Florence Aubenas ‘L’inconnu de la poste’


One evening, he’d imagined a bank job in front of the other two sat on the sofa. He’d pulled one of Corinne’s stockings over his head, waving about as if he had a shotgun. img_0248There’d be two motorbikes, one of them would be burnt at the bank, then everyone would head of into another county. He’d seen it in an american film. Rambouille shrugged his shoulders: “You don’t even have a bike license.”***


This book, my tenth read for the Prix du Roman de Rochefort 2021, is based on another true story, investigated by Florence Aubenas. In a small town in the Bugey region of France where everybody knows everybody, and the only employment in the area is ensured by the “Plastic Valley” which originally developed in the sixties and seventies in mostly family businesses with little investment or health standards. Unemployment is high as is petty crime. The postmistress is found murdered in her micro post office. At once the thought is that the murderer must be an outsider, but as none is found suspicion falls slowly falls on a marginal character, living in a run down flat opposite the post office, “the actor”, Thomassin. The opening quote of him showing his friends how he would carry out a robbery was later brought against him in the case:

Aubenas tells the story of Thomassin and his band of friends, Thomassin had been brought up from foster home to foster home, with his brother Jerôme before being discovered at a casting by a french film director looking for someone who really looked that they could live the part of the rough character in a film, a film for which he won the major award of the year for a promising young actor. But with no real outside support he was happy to show off to his friends in his housing estate and easily spent all of his money. A pattern he was to repeat with each of his following more and more spaced apart films until we find him living in Bugey where he had once been weaned off drugs by a childhood friend. As after the murder the police were listening in on his phone calls, they hear him, drunk, talking to his brother about his youth:


Thomassin dials Jerôme’s number…..”at mother Picolo’s place, her son forced us to do blow jobs, we were raped.” He said “I lost my virginity when I was eight”.***


The story is a series of tragedies. The micro post office only existed because the father of Catherine Burgod, the dead woman, had been mayor for a number of years and had used his influence to keep the agency open for his daughter. Thomassin’s friends all die from substance abuse and Thomassin himself is incarcerated for several years awaiting trial before being freed when the law would not let them keep him inside any longer without trial. France’s current justice minister, a previous famous barrister had taken up his case. This was when Florence Aubenas first heard of Thomassin:


The First time I heard of Thomassin was from a Casting Director he’d worked with at the start of his acting career. She showed me some of the letters he had sent her from prison.***


Florence Aubenas keeps us on tack with this interesting read full of detailed background on each of the characters, fascinating from start to end.
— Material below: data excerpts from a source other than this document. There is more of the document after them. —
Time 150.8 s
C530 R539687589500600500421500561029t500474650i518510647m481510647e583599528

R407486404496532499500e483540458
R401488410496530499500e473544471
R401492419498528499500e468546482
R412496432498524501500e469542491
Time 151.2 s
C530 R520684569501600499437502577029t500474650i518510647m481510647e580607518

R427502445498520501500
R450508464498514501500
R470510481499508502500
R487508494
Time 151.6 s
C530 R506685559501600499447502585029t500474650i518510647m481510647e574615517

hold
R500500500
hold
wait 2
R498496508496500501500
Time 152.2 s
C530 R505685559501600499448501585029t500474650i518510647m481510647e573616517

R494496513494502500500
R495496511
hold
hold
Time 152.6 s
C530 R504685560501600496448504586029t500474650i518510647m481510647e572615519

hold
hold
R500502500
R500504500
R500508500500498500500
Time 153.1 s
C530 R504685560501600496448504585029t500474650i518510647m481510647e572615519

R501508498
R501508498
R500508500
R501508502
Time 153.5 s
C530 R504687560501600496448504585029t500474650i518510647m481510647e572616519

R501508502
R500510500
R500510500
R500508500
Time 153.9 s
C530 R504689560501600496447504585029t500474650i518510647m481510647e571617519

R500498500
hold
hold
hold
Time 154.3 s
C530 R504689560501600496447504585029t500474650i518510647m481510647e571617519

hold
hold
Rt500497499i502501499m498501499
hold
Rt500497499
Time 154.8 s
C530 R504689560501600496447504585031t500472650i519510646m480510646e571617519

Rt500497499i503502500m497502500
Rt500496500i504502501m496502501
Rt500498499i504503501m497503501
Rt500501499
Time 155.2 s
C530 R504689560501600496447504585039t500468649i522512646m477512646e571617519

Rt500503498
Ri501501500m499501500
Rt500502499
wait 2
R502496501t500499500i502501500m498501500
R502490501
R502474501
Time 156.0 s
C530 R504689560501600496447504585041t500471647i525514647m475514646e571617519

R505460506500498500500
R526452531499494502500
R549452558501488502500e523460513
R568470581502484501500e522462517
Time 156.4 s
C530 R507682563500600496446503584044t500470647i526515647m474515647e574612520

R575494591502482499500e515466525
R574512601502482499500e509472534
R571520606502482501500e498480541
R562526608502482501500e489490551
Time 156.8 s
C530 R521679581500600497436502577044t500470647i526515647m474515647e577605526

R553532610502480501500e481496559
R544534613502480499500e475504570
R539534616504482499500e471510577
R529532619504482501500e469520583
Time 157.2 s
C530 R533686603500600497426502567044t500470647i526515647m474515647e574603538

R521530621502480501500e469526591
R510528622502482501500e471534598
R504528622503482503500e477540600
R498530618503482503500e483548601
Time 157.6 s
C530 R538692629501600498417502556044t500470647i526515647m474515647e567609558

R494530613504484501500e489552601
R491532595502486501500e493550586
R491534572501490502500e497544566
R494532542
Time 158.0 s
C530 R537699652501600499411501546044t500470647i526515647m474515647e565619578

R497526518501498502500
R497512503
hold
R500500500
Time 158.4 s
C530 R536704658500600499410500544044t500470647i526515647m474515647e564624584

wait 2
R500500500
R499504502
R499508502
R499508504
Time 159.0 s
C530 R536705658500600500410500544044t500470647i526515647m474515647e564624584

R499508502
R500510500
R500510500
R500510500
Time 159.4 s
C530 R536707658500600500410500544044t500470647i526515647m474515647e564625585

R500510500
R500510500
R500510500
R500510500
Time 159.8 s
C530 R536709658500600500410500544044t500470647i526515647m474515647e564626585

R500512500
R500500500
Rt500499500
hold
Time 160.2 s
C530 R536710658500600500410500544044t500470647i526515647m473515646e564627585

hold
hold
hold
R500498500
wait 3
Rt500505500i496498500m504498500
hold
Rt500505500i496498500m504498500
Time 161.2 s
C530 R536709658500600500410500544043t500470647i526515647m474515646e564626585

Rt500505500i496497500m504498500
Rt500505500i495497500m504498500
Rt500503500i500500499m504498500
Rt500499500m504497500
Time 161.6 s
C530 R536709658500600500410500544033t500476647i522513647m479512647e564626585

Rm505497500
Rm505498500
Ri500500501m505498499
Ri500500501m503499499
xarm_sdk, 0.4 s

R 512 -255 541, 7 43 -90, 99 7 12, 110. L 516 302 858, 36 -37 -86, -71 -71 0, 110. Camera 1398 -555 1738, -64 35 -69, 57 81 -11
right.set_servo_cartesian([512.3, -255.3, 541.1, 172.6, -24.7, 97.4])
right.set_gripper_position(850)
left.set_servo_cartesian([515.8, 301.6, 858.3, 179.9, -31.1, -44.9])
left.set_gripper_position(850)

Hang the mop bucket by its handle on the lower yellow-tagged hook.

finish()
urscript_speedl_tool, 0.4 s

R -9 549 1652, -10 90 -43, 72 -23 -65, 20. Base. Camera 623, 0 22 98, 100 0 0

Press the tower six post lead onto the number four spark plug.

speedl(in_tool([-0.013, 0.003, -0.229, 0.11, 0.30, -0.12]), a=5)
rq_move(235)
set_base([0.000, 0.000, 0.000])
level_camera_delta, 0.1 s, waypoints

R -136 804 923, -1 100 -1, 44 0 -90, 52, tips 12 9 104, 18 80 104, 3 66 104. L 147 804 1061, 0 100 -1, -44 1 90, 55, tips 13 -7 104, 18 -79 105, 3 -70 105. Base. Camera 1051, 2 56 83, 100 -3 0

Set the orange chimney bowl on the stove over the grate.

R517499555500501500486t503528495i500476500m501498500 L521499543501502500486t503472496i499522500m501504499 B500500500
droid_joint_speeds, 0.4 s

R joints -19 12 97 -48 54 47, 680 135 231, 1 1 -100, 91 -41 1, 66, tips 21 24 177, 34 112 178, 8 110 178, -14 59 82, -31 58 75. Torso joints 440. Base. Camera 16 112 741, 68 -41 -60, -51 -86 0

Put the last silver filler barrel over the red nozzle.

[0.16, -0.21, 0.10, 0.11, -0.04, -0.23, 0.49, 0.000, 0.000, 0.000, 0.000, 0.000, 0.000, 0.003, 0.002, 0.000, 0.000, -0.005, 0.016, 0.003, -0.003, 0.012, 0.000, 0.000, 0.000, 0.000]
First Published in french as “L’inconnu de la poste” in 2021, by L’Olivier*** my translation

The quotes as read in French before translation

Un soir, il a imaginé un braquage devant les deux autres posés sur son canapé. Il s’était enfilé un vieux bas de Corinne sur le visage, gesticulant comme avec un fusil. Il y aurait deux motos, dont l’une serait brûlée sur place, puis tout le monde se replierait dans un autre département. Il avait vu le truc dans un film américain. Rambouille avait haussé les épaules: “T’as même pas le permis.”

Thomassin compose le numéro de Jérôme……”Chez la mère Picolo, son fils nous obligeait à faire des fellations, nous avons été violés.” Il dit: “moi j’ai été dépucelé à huit ans”.

La première fois que j’ai entendu parler de Thomassin, c’était par une directrice de casting avec qui il avait travaillé á ses débuts d’acteur. Elle m’avait montré quelques-unes des lettres qu’il lui avait envoyées de prison.